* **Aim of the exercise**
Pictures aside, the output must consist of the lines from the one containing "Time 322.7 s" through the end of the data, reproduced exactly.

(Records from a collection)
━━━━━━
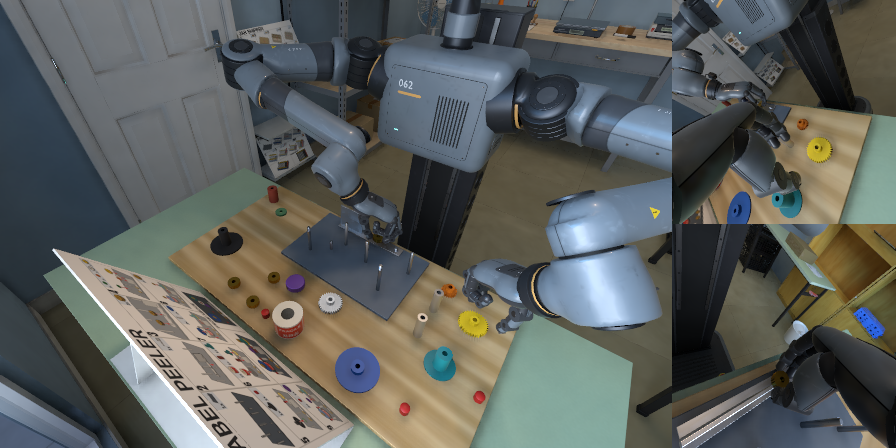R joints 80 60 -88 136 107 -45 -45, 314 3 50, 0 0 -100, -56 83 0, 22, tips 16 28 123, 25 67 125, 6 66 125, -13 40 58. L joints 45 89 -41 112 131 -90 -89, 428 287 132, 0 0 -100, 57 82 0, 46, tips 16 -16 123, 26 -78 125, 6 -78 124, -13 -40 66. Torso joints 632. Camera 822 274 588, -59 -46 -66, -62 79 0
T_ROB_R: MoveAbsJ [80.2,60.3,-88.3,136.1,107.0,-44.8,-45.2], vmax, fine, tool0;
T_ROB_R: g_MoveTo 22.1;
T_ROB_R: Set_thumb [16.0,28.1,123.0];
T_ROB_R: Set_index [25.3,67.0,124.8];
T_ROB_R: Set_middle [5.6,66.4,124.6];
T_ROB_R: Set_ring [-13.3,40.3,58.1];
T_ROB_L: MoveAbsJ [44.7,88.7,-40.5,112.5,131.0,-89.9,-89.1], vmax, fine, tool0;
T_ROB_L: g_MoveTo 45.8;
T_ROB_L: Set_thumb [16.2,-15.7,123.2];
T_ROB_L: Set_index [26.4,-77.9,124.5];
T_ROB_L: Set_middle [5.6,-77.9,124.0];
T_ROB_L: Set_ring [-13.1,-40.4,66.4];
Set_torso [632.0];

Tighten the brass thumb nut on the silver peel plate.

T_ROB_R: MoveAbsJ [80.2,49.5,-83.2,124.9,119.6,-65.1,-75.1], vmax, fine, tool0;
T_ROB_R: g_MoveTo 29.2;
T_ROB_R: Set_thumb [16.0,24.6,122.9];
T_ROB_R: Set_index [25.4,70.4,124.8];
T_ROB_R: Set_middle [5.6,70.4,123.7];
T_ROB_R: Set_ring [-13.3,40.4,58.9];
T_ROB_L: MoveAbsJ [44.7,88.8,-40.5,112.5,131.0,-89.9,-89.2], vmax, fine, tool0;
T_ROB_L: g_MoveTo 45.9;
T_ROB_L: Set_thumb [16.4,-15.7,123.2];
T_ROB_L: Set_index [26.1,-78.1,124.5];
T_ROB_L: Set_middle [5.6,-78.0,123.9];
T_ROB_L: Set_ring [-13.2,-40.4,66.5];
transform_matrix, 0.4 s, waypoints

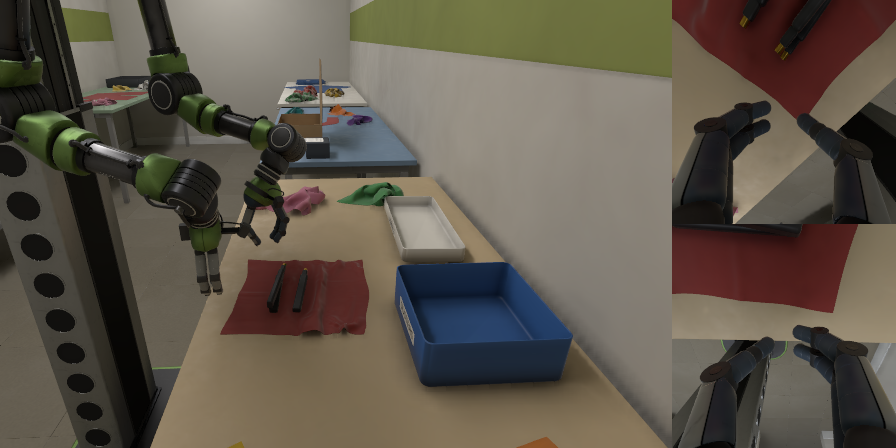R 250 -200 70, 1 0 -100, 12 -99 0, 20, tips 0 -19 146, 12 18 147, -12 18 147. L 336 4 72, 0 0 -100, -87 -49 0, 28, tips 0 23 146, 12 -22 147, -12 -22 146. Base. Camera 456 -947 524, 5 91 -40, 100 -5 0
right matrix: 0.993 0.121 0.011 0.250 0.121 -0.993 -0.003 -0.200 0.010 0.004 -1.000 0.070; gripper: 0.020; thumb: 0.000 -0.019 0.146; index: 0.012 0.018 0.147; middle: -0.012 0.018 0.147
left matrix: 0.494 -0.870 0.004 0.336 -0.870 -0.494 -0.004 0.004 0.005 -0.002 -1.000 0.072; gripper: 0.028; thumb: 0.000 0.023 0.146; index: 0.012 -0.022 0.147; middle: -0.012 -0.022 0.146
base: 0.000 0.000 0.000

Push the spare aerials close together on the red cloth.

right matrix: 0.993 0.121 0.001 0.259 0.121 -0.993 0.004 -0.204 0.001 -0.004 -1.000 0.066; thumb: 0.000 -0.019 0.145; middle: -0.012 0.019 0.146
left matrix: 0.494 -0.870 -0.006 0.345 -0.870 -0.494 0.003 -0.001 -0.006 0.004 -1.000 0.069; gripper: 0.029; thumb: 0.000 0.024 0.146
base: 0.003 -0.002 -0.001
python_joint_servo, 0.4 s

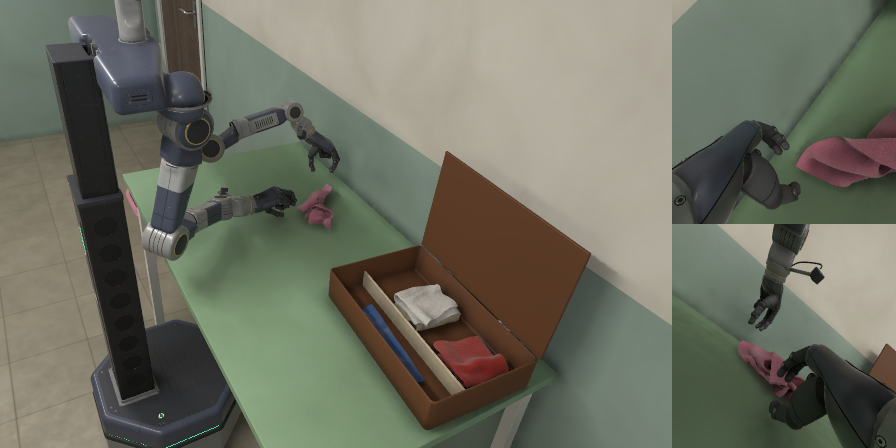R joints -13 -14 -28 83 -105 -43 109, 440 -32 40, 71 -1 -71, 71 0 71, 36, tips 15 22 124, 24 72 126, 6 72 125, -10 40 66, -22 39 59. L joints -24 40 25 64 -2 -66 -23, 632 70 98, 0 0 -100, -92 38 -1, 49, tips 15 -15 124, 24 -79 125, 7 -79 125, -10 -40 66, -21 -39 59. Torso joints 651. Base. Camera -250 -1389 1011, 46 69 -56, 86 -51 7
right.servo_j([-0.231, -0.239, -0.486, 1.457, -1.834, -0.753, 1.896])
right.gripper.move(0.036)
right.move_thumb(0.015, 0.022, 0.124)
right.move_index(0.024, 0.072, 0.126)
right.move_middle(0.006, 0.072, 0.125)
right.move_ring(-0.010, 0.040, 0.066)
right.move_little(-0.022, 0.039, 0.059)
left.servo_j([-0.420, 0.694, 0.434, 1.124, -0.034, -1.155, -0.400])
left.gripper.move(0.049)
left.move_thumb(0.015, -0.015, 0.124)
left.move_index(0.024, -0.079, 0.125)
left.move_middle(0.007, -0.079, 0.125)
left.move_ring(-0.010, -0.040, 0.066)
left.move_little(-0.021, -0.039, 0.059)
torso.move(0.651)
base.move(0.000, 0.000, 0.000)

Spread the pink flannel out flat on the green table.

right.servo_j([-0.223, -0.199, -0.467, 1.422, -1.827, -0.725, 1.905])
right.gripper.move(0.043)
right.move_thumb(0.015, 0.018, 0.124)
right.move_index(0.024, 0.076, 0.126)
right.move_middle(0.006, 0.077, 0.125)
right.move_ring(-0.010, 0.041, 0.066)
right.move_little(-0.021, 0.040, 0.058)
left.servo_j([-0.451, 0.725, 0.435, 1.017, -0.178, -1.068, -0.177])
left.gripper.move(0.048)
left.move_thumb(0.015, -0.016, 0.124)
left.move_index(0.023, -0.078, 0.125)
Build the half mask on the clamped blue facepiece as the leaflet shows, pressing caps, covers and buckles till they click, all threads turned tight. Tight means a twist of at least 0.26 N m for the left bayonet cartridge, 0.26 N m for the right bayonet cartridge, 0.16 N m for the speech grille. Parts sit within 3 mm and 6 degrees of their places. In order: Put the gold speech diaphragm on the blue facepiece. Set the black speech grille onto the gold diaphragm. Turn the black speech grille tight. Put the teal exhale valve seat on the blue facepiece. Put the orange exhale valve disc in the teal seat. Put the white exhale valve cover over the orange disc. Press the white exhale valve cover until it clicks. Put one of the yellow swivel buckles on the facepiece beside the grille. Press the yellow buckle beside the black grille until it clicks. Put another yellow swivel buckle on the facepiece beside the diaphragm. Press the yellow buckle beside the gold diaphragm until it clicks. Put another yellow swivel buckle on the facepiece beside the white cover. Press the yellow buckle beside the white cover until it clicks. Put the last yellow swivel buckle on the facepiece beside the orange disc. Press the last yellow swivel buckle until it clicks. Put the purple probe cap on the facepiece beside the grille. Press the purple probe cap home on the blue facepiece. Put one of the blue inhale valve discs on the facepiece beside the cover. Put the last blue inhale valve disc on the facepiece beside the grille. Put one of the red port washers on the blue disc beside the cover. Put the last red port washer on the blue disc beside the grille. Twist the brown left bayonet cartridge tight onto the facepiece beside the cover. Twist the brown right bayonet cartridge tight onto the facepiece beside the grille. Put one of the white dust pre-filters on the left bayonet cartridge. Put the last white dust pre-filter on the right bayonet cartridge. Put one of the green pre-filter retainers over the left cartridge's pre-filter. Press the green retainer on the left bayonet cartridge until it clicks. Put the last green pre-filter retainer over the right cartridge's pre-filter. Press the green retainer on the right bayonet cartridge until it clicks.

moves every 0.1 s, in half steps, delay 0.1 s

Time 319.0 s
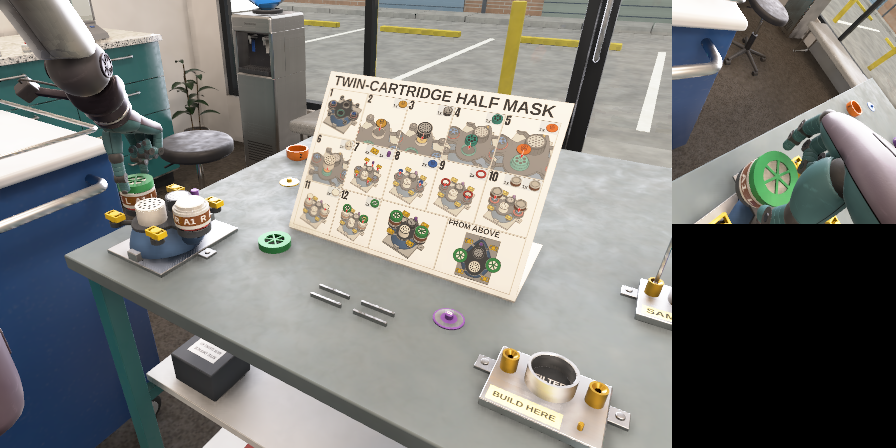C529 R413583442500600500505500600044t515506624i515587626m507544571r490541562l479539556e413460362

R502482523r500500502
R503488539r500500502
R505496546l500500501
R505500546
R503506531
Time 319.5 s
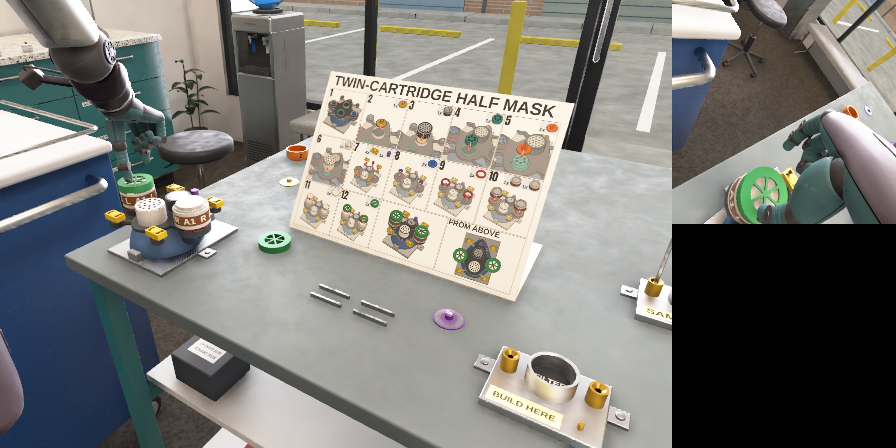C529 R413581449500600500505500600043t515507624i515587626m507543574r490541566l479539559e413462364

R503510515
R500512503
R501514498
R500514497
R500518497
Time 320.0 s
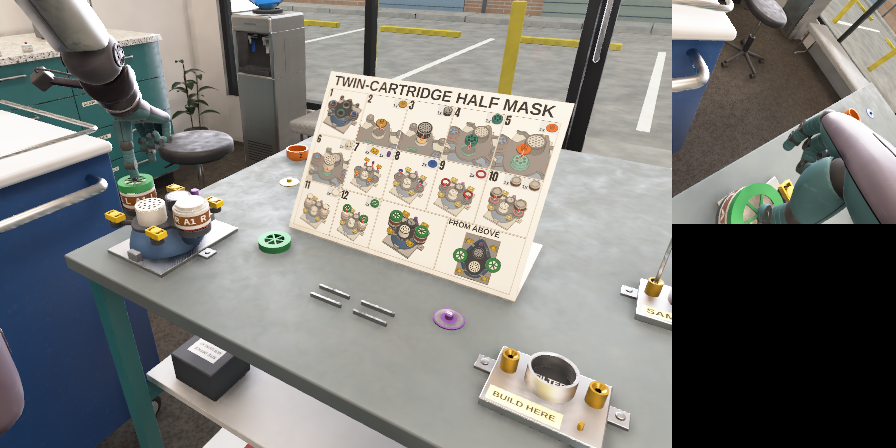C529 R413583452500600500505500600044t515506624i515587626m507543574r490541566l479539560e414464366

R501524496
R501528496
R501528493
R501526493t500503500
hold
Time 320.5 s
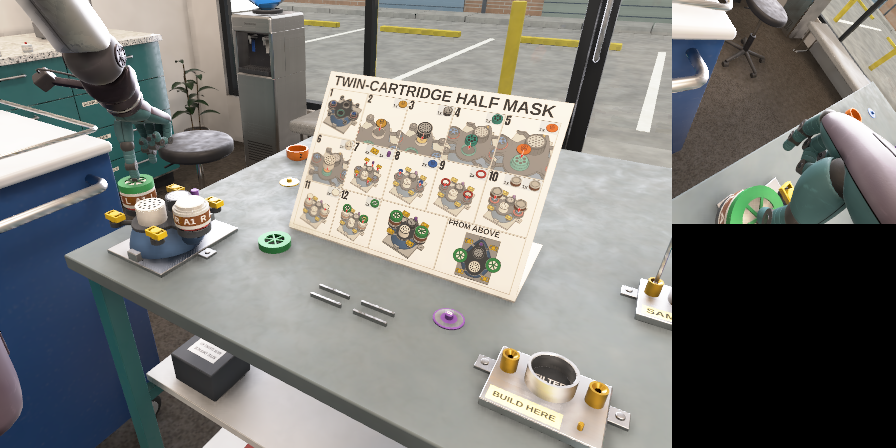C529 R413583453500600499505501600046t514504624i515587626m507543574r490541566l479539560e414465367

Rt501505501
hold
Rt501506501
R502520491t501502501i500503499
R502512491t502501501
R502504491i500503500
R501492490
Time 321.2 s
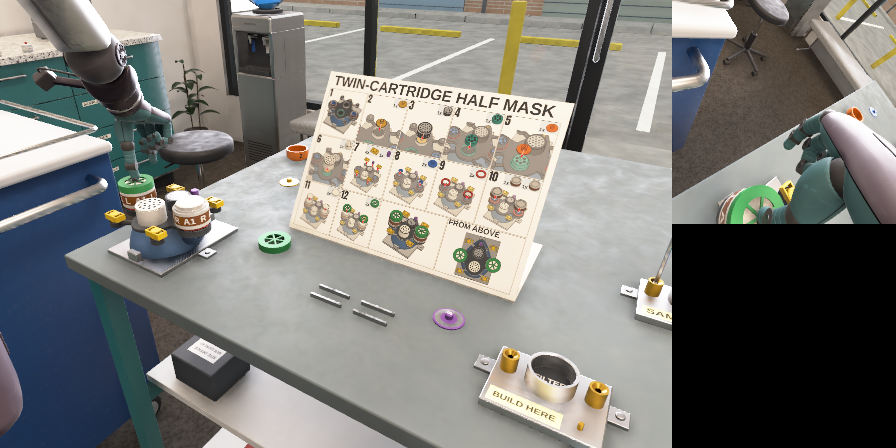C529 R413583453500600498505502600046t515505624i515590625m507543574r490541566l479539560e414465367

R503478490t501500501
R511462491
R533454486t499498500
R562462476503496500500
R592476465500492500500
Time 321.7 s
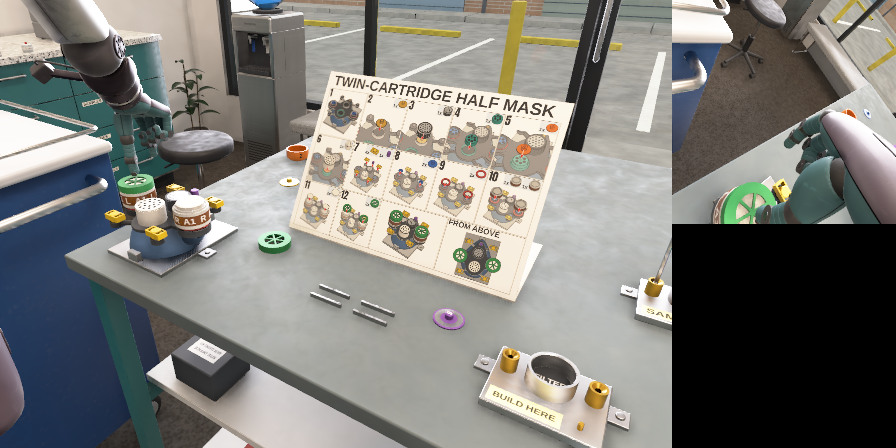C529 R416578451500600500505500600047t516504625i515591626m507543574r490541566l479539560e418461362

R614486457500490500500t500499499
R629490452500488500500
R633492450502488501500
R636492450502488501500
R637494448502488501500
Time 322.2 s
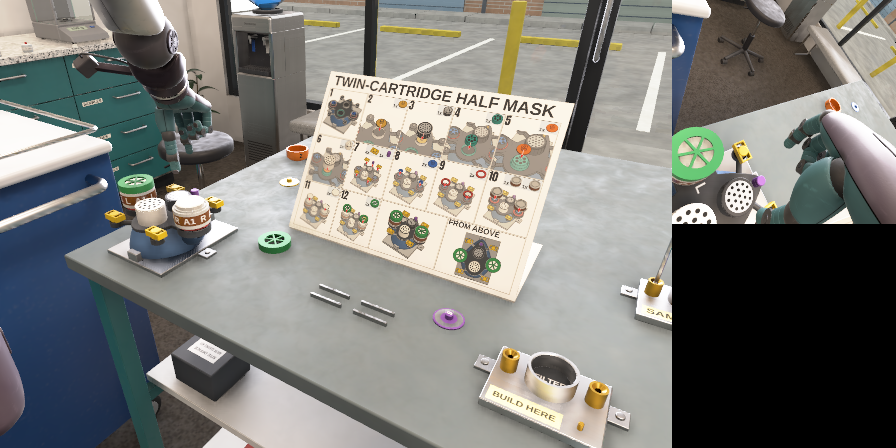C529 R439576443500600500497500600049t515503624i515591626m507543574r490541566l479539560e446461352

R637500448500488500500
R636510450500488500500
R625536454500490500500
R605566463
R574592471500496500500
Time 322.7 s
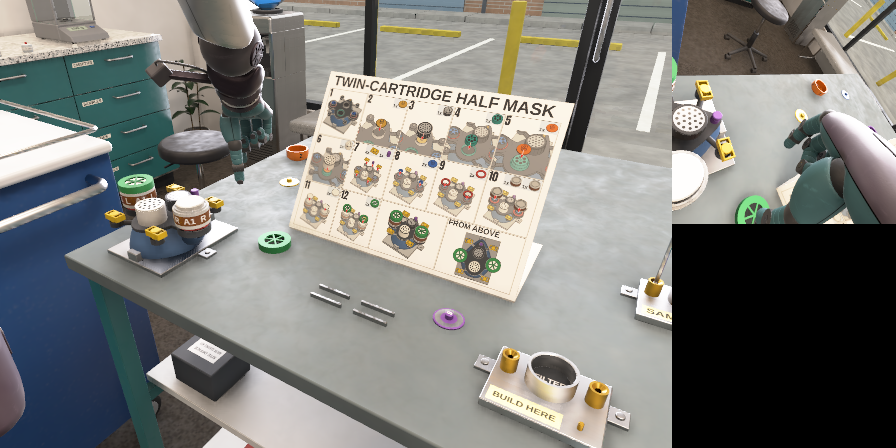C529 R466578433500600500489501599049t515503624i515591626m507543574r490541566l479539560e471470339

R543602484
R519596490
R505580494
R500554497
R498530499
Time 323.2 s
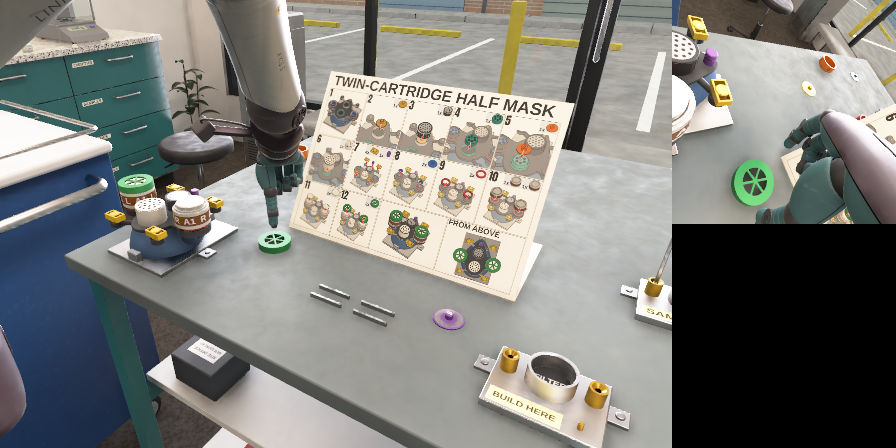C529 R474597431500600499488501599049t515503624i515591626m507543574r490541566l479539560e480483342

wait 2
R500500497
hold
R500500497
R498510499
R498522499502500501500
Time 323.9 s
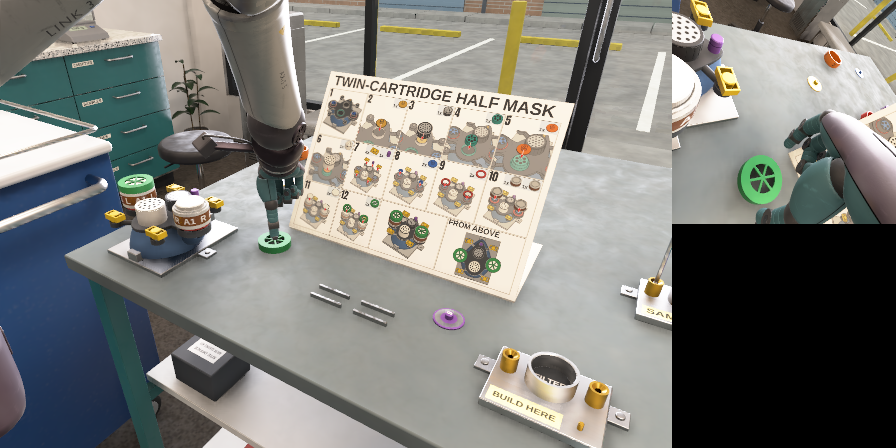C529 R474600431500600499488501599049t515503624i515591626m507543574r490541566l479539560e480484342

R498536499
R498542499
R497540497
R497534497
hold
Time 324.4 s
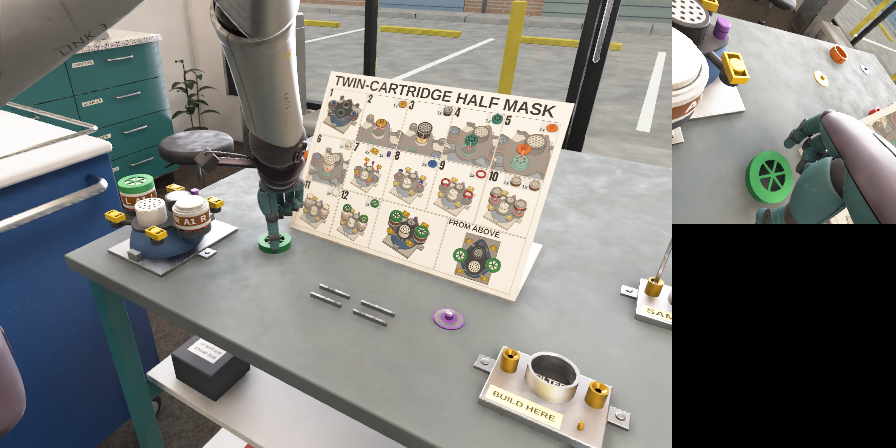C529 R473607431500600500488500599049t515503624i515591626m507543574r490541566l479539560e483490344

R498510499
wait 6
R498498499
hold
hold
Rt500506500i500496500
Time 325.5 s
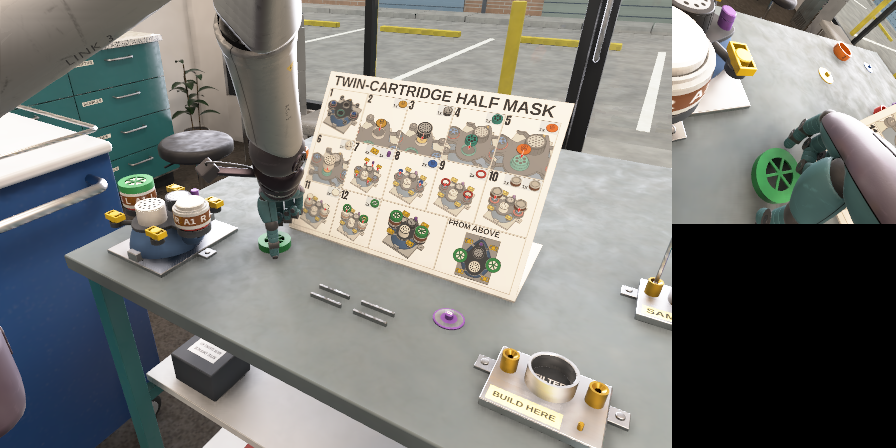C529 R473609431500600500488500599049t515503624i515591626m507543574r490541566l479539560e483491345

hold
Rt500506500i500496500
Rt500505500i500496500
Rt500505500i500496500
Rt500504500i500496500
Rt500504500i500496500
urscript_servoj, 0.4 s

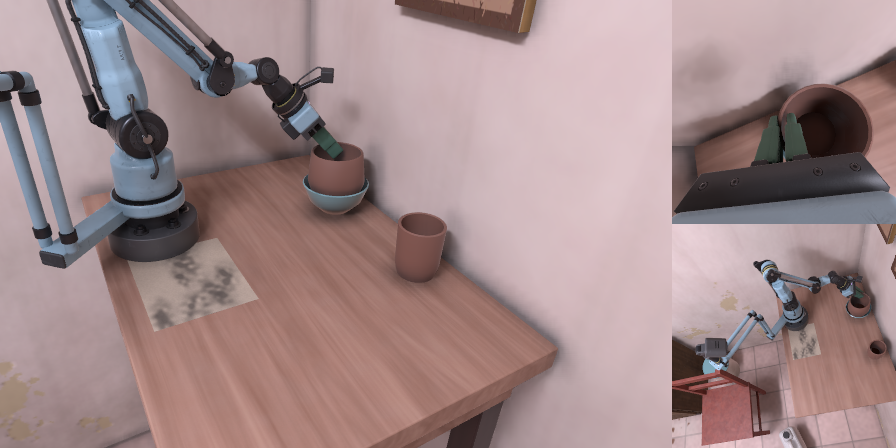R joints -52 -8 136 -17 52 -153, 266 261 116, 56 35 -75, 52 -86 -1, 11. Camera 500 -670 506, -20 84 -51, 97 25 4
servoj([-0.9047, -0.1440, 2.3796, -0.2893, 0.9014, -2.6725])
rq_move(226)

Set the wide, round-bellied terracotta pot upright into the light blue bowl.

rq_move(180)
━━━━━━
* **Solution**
Time 322.7 s
C529 R466578433500600500489501599049t515503624i515591626m507543574r490541566l479539560e471470339

R543602484
R519596490
R505580494
R500554497
R498530499
Time 323.2 s
C529 R474597431500600499488501599049t515503624i515591626m507543574r490541566l479539560e480483342

wait 2
R500500497
hold
R500500497
R498510499
R498522499502500501500
Time 323.9 s
C529 R474600431500600499488501599049t515503624i515591626m507543574r490541566l479539560e480484342

R498536499
R498542499
R497540497
R497534497
hold
Time 324.4 s
C529 R473607431500600500488500599049t515503624i515591626m507543574r490541566l479539560e483490344

R498510499
wait 6
R498498499
hold
hold
Rt500506500i500496500
Time 325.5 s
C529 R473609431500600500488500599049t515503624i515591626m507543574r490541566l479539560e483491345

hold
Rt500506500i500496500
Rt500505500i500496500
Rt500505500i500496500
Rt500504500i500496500
Rt500504500i500496500
urscript_servoj, 0.4 s

R joints -52 -8 136 -17 52 -153, 266 261 116, 56 35 -75, 52 -86 -1, 11. Camera 500 -670 506, -20 84 -51, 97 25 4
servoj([-0.9047, -0.1440, 2.3796, -0.2893, 0.9014, -2.6725])
rq_move(226)

Set the wide, round-bellied terracotta pot upright into the light blue bowl.

rq_move(180)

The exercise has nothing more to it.